Le nombre, la variété et la complexité des sacrifices objectifs sont tels que nous ne pouvons en traiter qu’assez sommairement. Sauf pour le sacrifice agraire dont l’étude est dès maintenant assez avancée, nous devrons nous contenter d’indications générales qui montrent comment ces sacrifices se rattachent à notre schème général.

Le trait caractéristique des sacrifices objectifs est que l’effet principal du rite porte, par définition, sur un objet autre que le sacrifiant. En effet, le sacrifice ne revient pas à son point de départ ; les choses qu’il a pour but de modifier sont en dehors du sacrifiant. L’effet produit sur ce dernier est donc secondaire. Par suite, les rites d’entrée et de sortie, qui ont particulièrement en vue le sacrifiant, deviennent rudimentaires. C’est la phase centrale, la sacrification, qui tend à prendre le plus de place. Il s’agit avant tout de créer de l’esprit[2], soit qu’on le crée pour l’attribuer à l’être réel ou mythique que le sacrifice concerne, soit que, pour libérer une chose de quelque vertu sacrée

  1. Ce serait ici le lieu d’étudier le côté pour ainsi dire politique du sacrifice : dans un bon nombre de sociétés politico-religieuses (sociétés secrètes mélanésiennes et guinéennes, brahmanisme, etc.), la hiérarchie sociale est souvent déterminée par les qualités acquises au cours de sacrifices par chaque individu. — Il conviendrait aussi de considérer les cas où c’est le groupe (famille, corporation, société, etc.), qui est sacrifiant, et de voir quels sont les effets produits sur une personne de ce genre par le sacrifice. On verrait aisément que tous ces sacrifices de sacralisation ou de désacralisation ont sur la société, toutes choses égales d’ailleurs, les mêmes effets que sur l’individu. Mais la question ressort plutôt à la sociologie en général qu’à l’étude précise du sacrifice. D’ailleurs elle a été fortement étudiée par les anthropologues anglais : les effets de la communion sacrificielle sur la société sont un de leurs thèmes favoris (voir R. Smith, Rel. of Sem., p. 284 sqq., Sidney Hartland, Leg. Pers., II, ch. xi, etc.).

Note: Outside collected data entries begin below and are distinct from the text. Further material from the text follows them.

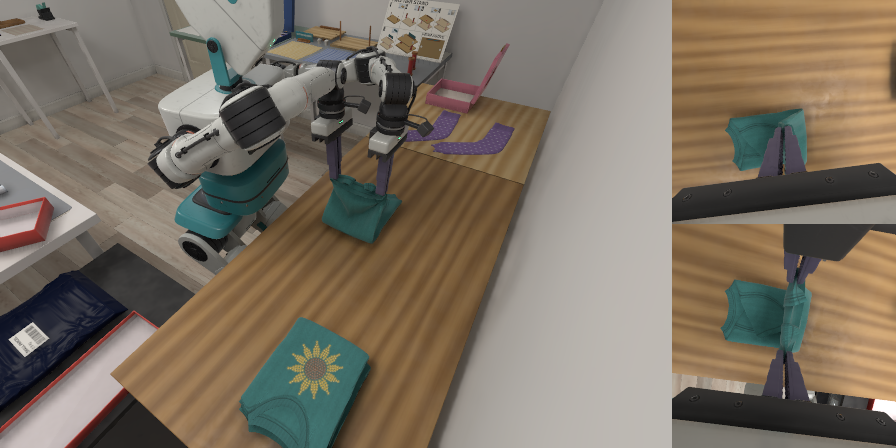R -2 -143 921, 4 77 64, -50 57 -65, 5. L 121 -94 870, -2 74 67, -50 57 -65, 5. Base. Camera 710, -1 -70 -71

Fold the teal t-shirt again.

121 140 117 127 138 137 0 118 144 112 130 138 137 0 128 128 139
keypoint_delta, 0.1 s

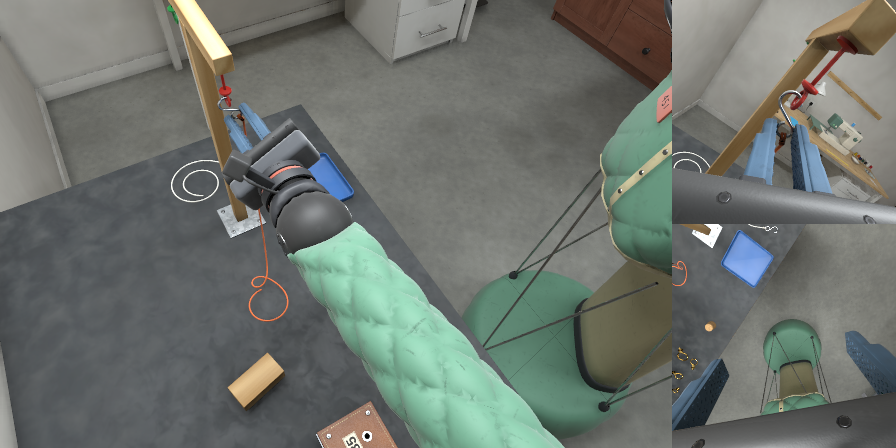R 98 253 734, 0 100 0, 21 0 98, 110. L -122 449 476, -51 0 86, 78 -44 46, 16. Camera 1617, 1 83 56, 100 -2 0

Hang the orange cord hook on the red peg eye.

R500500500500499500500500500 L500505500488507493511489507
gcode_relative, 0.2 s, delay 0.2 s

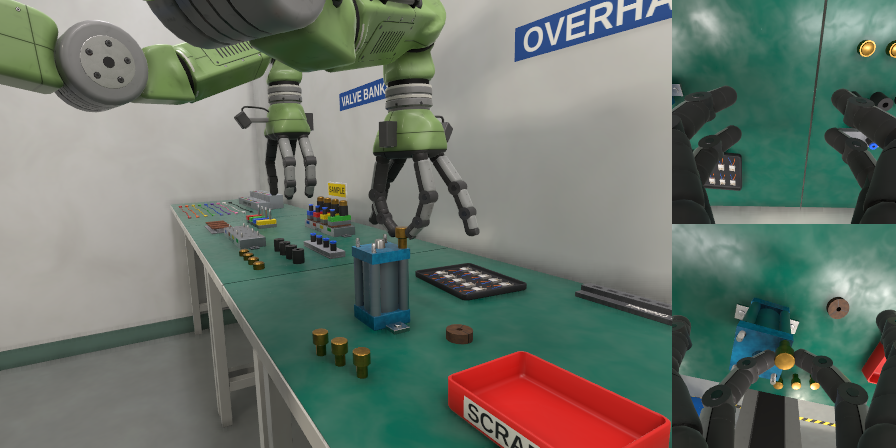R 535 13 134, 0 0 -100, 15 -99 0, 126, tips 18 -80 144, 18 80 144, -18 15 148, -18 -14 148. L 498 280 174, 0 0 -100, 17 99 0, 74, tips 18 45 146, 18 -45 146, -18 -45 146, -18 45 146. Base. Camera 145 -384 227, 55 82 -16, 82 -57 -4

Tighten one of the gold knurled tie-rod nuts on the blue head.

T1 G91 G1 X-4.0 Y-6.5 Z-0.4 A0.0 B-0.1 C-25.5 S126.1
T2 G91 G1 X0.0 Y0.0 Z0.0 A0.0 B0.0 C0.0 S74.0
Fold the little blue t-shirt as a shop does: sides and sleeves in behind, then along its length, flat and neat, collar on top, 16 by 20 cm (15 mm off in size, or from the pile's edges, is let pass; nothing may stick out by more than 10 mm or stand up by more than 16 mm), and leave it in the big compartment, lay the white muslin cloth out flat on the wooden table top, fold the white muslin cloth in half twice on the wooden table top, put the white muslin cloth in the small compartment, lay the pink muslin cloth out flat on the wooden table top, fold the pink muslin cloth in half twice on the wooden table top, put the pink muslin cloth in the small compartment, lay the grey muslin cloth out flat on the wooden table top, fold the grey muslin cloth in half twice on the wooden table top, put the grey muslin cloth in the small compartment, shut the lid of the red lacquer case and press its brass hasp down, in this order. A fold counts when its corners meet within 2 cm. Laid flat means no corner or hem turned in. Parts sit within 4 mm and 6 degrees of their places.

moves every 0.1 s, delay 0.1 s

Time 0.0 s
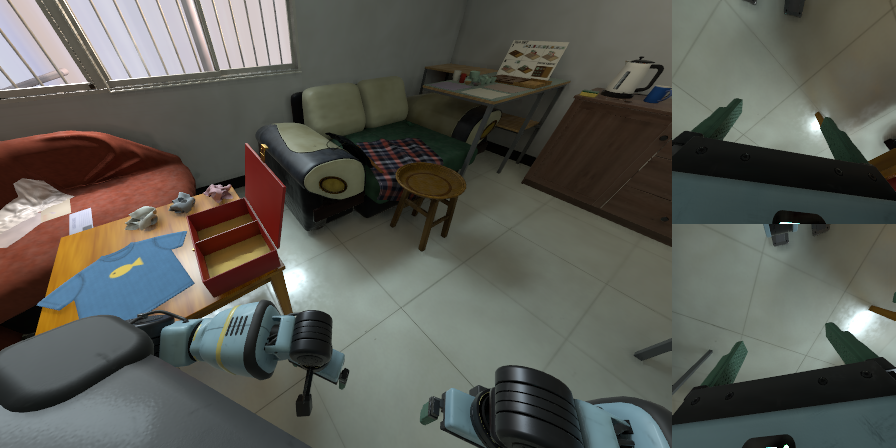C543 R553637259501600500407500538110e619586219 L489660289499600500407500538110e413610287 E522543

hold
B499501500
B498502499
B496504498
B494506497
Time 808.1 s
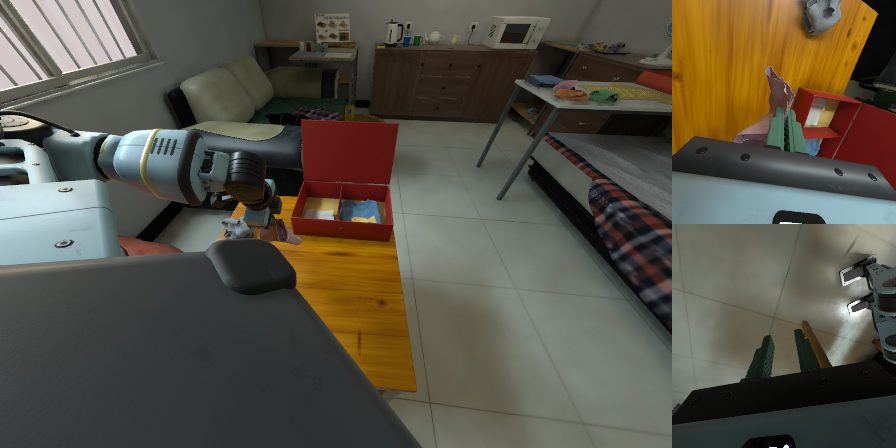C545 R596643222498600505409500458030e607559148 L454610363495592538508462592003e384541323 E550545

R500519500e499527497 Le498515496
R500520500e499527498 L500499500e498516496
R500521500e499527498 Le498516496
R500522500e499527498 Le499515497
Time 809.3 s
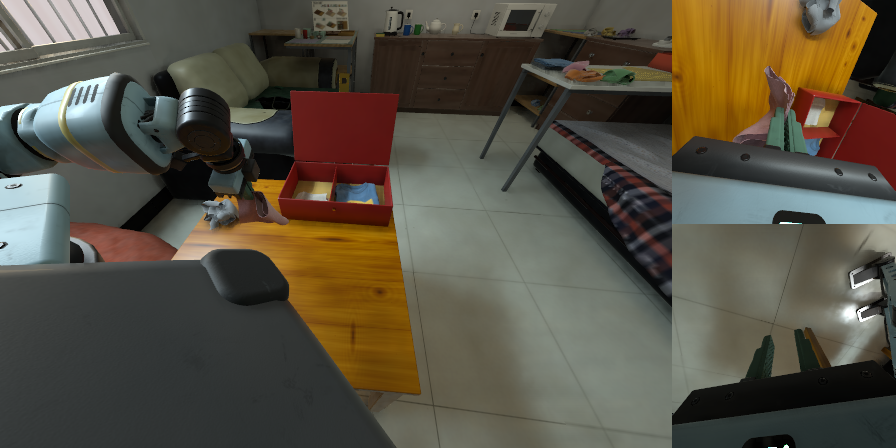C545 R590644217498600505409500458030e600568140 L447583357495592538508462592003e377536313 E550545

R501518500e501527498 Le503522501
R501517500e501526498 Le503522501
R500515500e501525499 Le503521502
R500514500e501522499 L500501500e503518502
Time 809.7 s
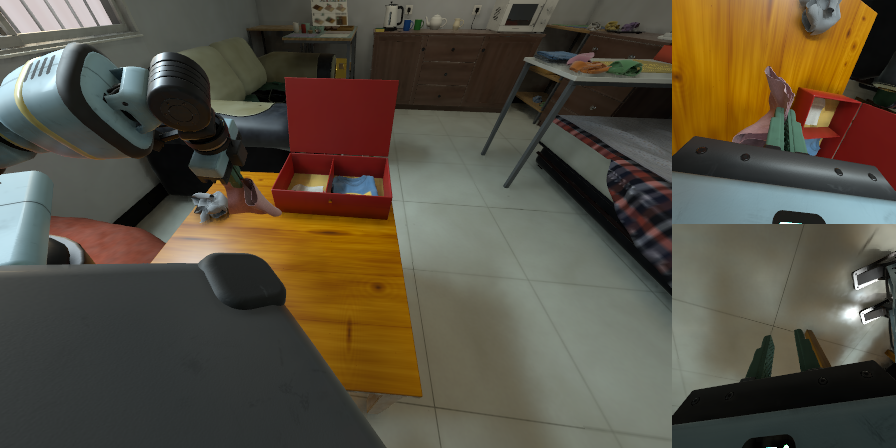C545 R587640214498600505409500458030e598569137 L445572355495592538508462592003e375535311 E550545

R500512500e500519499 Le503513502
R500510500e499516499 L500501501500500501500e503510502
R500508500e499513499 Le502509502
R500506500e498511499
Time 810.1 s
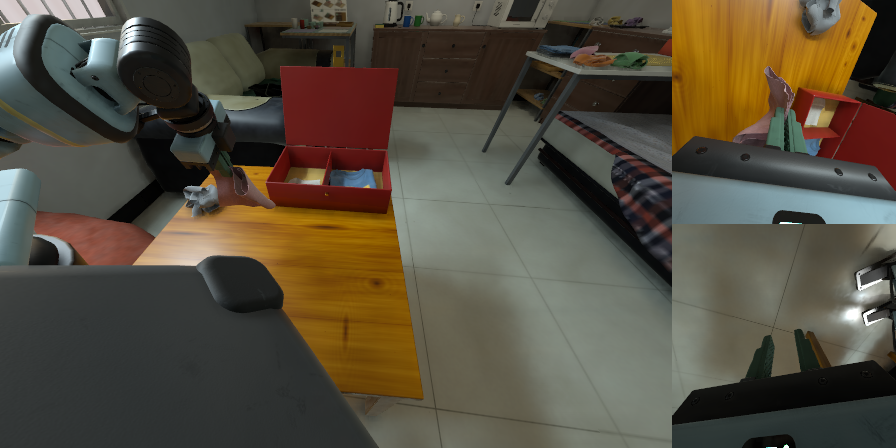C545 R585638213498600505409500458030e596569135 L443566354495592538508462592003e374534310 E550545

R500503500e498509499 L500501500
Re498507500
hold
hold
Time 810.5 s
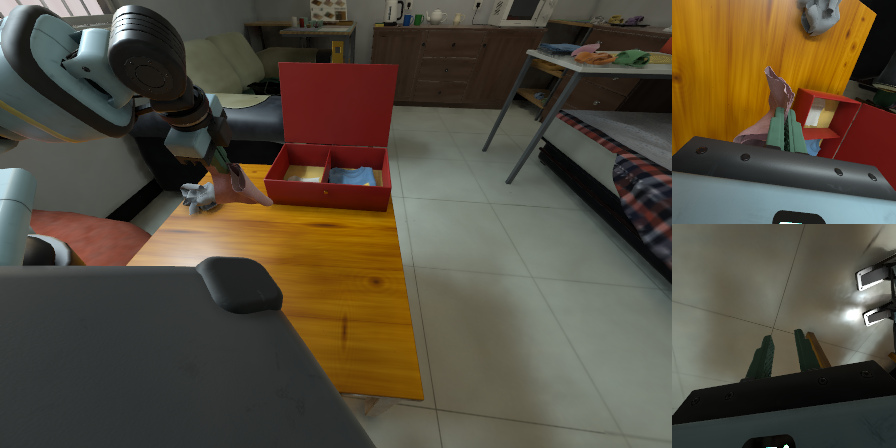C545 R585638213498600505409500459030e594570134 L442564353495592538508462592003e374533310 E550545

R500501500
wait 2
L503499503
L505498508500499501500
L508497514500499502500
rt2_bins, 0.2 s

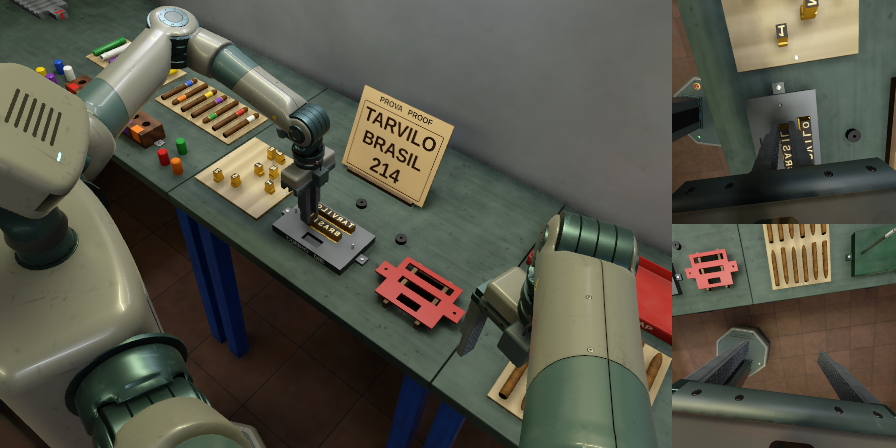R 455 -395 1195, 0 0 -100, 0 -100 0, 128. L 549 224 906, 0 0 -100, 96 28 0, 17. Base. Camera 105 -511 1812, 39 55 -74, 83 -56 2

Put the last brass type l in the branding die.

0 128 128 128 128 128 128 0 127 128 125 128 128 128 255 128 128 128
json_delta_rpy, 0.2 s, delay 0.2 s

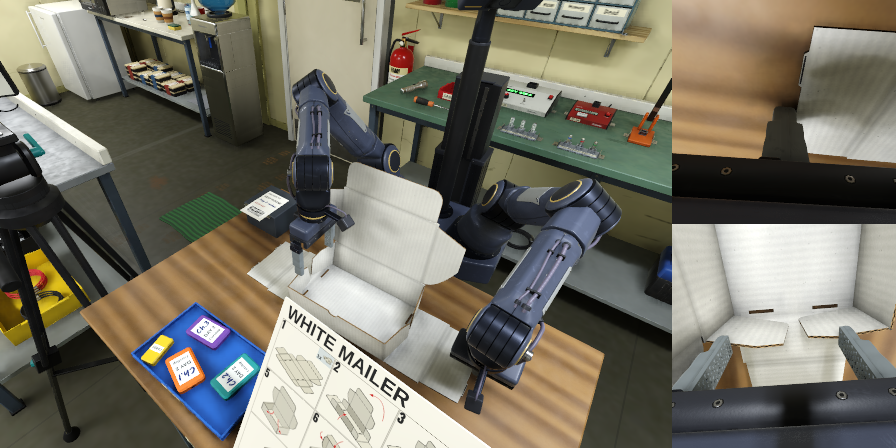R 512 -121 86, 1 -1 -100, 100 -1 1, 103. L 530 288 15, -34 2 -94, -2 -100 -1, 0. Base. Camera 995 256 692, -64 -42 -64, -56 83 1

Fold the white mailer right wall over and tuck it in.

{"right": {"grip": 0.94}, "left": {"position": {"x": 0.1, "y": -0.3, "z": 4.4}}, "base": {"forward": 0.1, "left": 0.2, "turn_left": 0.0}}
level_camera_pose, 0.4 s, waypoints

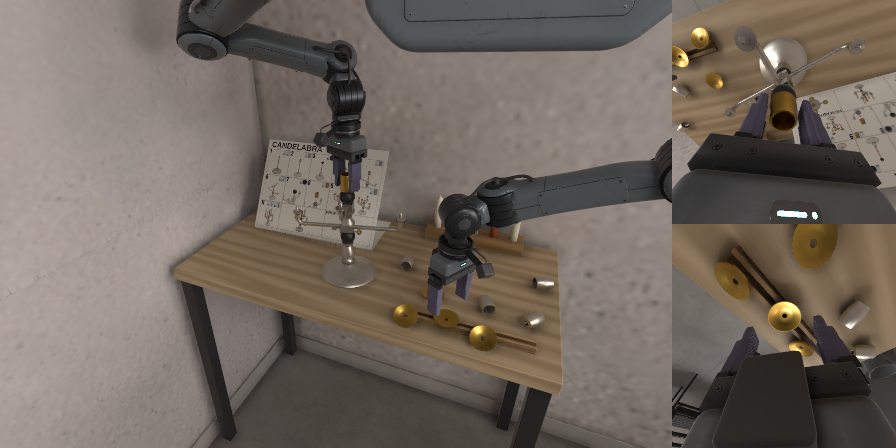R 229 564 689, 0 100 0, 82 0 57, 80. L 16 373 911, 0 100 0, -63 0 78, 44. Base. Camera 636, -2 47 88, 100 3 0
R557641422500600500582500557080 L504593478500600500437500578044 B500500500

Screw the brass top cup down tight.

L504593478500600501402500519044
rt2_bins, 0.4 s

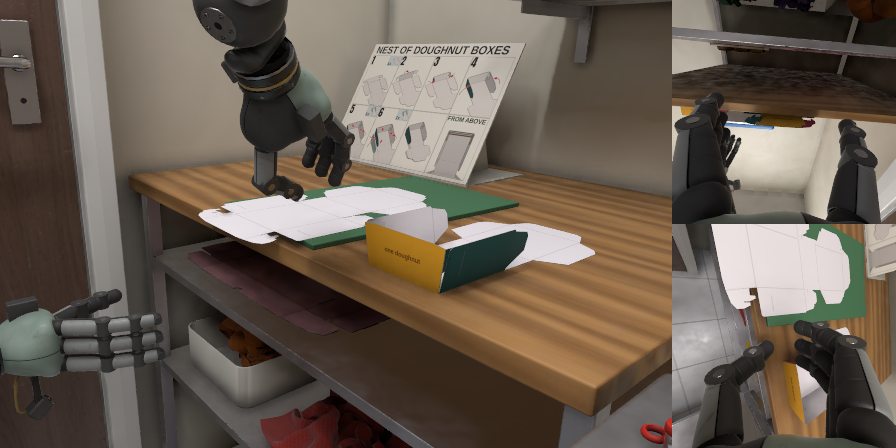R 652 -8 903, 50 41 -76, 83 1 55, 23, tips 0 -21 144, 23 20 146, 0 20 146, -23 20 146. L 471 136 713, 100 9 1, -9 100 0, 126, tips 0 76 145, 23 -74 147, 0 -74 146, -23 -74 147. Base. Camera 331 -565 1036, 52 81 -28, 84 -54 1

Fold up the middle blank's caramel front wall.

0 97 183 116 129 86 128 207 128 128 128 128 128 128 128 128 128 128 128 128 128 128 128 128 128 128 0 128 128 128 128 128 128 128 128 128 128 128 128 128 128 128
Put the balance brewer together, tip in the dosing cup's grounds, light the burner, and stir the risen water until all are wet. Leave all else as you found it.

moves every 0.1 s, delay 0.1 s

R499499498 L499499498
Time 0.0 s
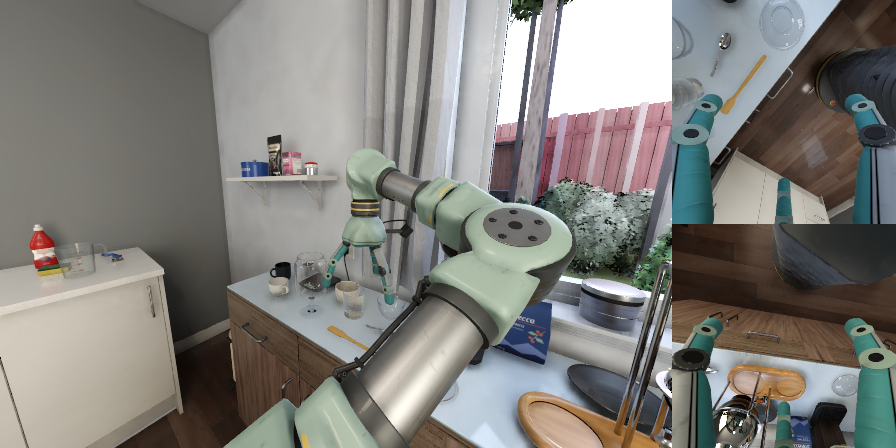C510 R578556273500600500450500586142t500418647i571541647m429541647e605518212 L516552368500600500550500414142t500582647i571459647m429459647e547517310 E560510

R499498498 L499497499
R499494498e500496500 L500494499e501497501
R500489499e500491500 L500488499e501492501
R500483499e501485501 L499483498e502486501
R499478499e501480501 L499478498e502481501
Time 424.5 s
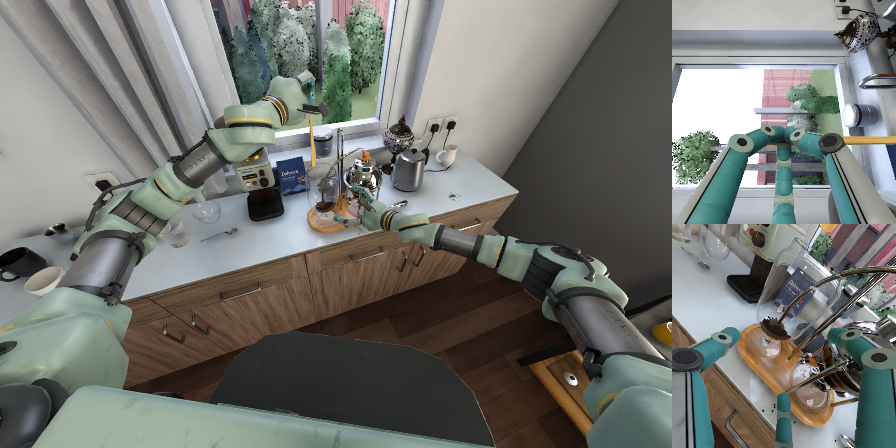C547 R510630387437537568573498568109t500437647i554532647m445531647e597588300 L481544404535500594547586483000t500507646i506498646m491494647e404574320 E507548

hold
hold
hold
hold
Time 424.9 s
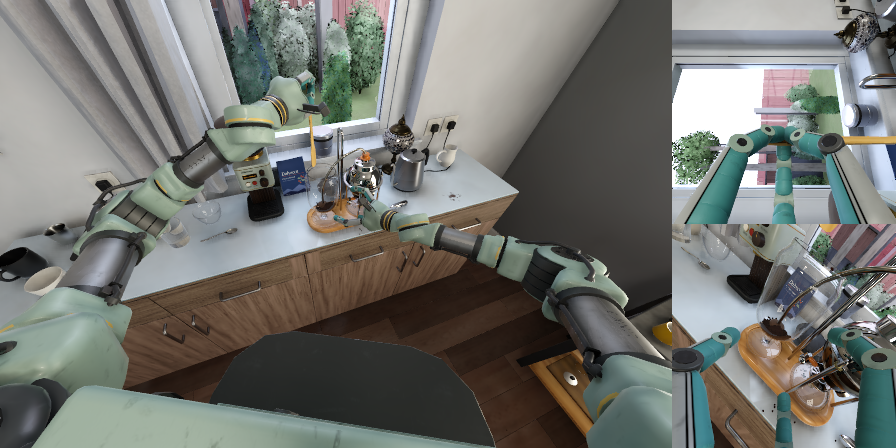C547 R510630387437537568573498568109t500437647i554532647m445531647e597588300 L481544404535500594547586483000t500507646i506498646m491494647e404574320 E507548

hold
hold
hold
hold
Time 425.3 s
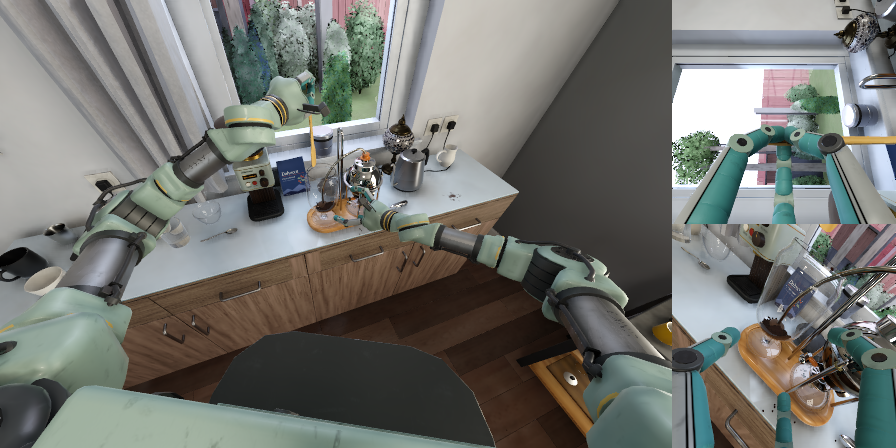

  2. M. Grant Allen a, dans la deuxième partie de son livre, The Evolution of the Idea of God (compte rendu, Ann., I, p. 193), soutenu des idées concernant ces sacrifices et les sacrifices du Dieu, qui paraîtront peut-être relativement analogues aux nôtres (voir surtout p. 265, 266, 339, 340 sqq.). Nous espérons pourtant qu’on s’apercevra des différences fondamentales.